About this time I happened to remove to a different quarter of the metropolis, and lost sight of him for more than a year. One morning, expecting a letter of some importance, I waited for the postman before walking to business. What was my astonishment on responding personally to his convulsive "b'bang," to recognize under the gold-banded hat and red-collared coat of that peripatetic official the gentlemanly figure and features of my old schoolfellow Griffith Maclean!
"What! Griff?" I exclaimed: "is it possible?—can this be you?"

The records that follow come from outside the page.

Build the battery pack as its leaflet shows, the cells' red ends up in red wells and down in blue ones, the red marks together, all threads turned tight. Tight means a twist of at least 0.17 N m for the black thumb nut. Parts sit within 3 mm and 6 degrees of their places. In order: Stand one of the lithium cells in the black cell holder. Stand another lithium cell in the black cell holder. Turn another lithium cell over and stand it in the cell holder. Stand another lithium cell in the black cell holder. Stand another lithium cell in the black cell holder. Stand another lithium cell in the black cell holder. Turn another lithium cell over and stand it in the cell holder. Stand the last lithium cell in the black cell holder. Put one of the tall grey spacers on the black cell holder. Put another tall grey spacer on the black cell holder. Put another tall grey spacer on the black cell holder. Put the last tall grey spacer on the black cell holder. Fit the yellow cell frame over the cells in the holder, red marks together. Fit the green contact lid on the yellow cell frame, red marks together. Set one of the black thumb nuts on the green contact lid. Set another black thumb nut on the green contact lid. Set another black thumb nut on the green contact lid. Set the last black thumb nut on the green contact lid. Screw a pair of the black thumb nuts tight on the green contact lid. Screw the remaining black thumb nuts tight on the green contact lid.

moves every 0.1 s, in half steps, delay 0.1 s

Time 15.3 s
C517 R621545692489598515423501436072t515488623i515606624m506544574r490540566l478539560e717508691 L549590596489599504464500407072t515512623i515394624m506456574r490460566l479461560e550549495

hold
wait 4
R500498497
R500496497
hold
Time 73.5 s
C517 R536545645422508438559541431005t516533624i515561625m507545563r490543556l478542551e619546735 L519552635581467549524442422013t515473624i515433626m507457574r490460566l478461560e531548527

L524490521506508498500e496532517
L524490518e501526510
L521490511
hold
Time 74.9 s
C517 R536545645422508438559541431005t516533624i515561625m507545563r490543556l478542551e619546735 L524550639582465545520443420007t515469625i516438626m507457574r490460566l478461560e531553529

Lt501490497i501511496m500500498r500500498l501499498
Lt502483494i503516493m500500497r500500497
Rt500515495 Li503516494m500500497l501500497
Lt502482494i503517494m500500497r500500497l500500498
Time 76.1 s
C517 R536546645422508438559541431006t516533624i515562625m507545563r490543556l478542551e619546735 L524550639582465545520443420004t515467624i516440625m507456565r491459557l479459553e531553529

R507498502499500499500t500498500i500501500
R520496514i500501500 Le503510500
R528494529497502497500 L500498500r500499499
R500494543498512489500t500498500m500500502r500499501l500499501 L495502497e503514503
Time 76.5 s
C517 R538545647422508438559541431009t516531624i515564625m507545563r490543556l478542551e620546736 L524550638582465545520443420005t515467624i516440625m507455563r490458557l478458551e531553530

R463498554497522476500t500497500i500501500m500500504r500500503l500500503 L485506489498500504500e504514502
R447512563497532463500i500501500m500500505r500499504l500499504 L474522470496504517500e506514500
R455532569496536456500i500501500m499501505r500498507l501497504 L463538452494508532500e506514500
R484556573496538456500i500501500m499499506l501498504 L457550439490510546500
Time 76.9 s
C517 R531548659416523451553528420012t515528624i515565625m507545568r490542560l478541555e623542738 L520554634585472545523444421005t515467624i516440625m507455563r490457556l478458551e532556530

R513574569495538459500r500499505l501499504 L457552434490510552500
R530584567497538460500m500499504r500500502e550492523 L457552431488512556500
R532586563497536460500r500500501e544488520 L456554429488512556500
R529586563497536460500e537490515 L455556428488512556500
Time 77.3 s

"Well," said he, "I am inclined to think it is. You see, old fellow, a man must do something or starve. This is all I could get out of that shabby fellow T—— and I should not have got this had I not well worried him. He knows I have no longer a vote for the county. However, I shan't wear this livery long: there are good berths enough in the post-office. If they don't pretty soon give me something fit for a gentleman to do, I shall take myself off as soon as any thing better offers. But, by George? there is not much time allowed for talking: I must be off—farewell!"
Soon after this meeting the fourpenny deliveries commenced; and these were before long followed by the establishment of the universal Penny-post. This was too much for Griffith. He swore he was walked off his legs; that people did nothing upon earth but write letters; that he was jaded to death by lugging them about; that he had no intention of walking into his coffin for the charge of one penny; and, finally, that he would have no more of it. Accordingly he made application for promotion on the strength of his recommendation, was refused as a matter of course, and vacated his post for the pleasure of a week's rest, which he declared was more than it was honestly worth.